Через несколько дней Алексей и Железнов проводили меня на железнодорожную станцию.
— Ты только не опускай голову, — наказывал Алексей. — Обещаешь?
Я молча кивал.
Шача и серый волк
Нет, так не получилось. Долго я не мог успокоиться, забыться. Порой убегал на Шачу, думал там развеять печаль. Шача у нас считалась счастливой рекой. Как только ее ни называли: и кормилица — четыре мельницы и одну маслобойню крутит она, и поилица — кто не пьет ее чистую, ключами охлажденную воду, и освежальщица — это уж купальщики так окрестили ее.
А придешь — только больше душу растревожишь, особенно когда ярится ветер. Тихая, спокойная, она сразу потемнеет и забьется в зеленой оправе высоких берегов. На крутой излучине разом вскипают волны и несутся к омуту, бешено стучат под яром. Какие-то они головастые, с устрашающими седыми пастями. Вот такие, наверно, волны-пасти и проглотили Капу где-то на Ветлуге.
Капа, Капа! Всегда она первой начинала купанье. Даже Никола, такой шалый, не рисковал сунуться в воду ранней весной, а она не боялась. Искупается, вылезет на берег и радуется: «Здорово! Как огнем обожгло!» И впрямь тело ее все зарело, только глаза озорновато поблескивали зелеными точками. Не зря тетка Марфа называла ее отчаянной. А вот, видно, не рассчитала милая Ляпа свои силенки на чужой реке.
Постояв на берегу, я уходил, вжав голову в плечи. Шел, не выбирая пути, но ноги сами выносили меня на те тропинки, по которым хаживала она. И опять все напоминало о ней. Вот тут, у этих трех березок-сестричек, стоявших у луговой тропинки, она всегда останавливалась и, обняв их, слушала лепет листвы. «Знаешь, — говорила, — мне иногда хочется стать березкой.
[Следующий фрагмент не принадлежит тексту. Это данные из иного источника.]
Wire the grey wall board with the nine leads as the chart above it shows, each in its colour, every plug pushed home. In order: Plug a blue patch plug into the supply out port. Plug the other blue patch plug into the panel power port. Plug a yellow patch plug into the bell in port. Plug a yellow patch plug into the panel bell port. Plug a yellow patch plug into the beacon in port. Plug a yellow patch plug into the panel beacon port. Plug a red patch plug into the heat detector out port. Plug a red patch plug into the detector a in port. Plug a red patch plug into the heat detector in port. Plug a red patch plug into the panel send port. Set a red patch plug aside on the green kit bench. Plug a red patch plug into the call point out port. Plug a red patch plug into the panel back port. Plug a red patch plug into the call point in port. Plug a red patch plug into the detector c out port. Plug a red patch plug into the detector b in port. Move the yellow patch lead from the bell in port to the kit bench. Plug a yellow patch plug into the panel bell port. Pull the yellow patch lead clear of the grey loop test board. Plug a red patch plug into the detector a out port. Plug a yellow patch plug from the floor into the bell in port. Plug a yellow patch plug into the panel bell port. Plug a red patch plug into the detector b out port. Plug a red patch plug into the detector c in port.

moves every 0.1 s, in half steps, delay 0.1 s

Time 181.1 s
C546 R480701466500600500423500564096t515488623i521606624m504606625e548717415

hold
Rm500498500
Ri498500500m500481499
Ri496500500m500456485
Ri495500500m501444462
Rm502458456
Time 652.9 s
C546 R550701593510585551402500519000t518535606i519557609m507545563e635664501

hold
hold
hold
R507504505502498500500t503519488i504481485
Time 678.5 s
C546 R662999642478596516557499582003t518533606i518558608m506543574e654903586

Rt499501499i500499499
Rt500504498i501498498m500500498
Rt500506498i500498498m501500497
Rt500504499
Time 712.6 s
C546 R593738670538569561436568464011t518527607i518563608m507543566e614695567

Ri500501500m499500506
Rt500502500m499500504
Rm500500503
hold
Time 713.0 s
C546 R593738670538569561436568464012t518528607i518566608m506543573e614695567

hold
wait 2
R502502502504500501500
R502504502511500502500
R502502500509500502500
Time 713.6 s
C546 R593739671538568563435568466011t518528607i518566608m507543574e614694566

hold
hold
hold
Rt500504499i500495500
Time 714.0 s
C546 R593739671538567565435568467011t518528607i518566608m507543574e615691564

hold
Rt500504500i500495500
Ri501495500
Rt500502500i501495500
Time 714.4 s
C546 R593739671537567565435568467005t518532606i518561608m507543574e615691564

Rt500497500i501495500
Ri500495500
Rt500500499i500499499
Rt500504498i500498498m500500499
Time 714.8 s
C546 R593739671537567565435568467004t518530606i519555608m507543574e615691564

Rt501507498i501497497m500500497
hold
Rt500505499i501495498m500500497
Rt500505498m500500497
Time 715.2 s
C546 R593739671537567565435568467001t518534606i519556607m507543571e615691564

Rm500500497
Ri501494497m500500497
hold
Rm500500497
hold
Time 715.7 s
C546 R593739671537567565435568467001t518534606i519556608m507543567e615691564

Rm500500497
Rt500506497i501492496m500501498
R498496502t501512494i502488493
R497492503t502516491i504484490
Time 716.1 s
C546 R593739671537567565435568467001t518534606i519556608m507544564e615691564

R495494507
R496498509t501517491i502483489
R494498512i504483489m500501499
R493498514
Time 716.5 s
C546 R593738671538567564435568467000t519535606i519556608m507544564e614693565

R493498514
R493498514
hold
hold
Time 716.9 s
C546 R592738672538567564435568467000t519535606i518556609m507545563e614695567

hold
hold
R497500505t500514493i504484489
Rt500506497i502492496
Так я их люблю! Смотри, какие они светлые, веселые. А отчего? Душа у них есть. Ага, и не спорь!» А дойдя вот до этого пригорка, она, взмахнув руками, срывалась и неслась как птица, только косички раздувались на ветру. Догнать ее было невозможно.
Шел я по теплым тропинкам, и мне казалось, что это тепло ее ног хранят они. Тепло сохранилось, а вот ее голоса, такого «Ляпиного», с перчинкой, уже не услышать. Никогда! Может быть, она предчувствовала, когда писала, что «расхотелось ехать»?
В деревне еще стоял Капин дом, кому-то проданный в дальнее село, но не перевезенный туда. Доски на окнах уже побурели, но когда я слышал где-нибудь стукоток, то думал, что это их отколачивают и что вот-вот в окно выглянет она и крикнет: «Погоди, Кузя, я сейчас выбегу». Если бы это было так!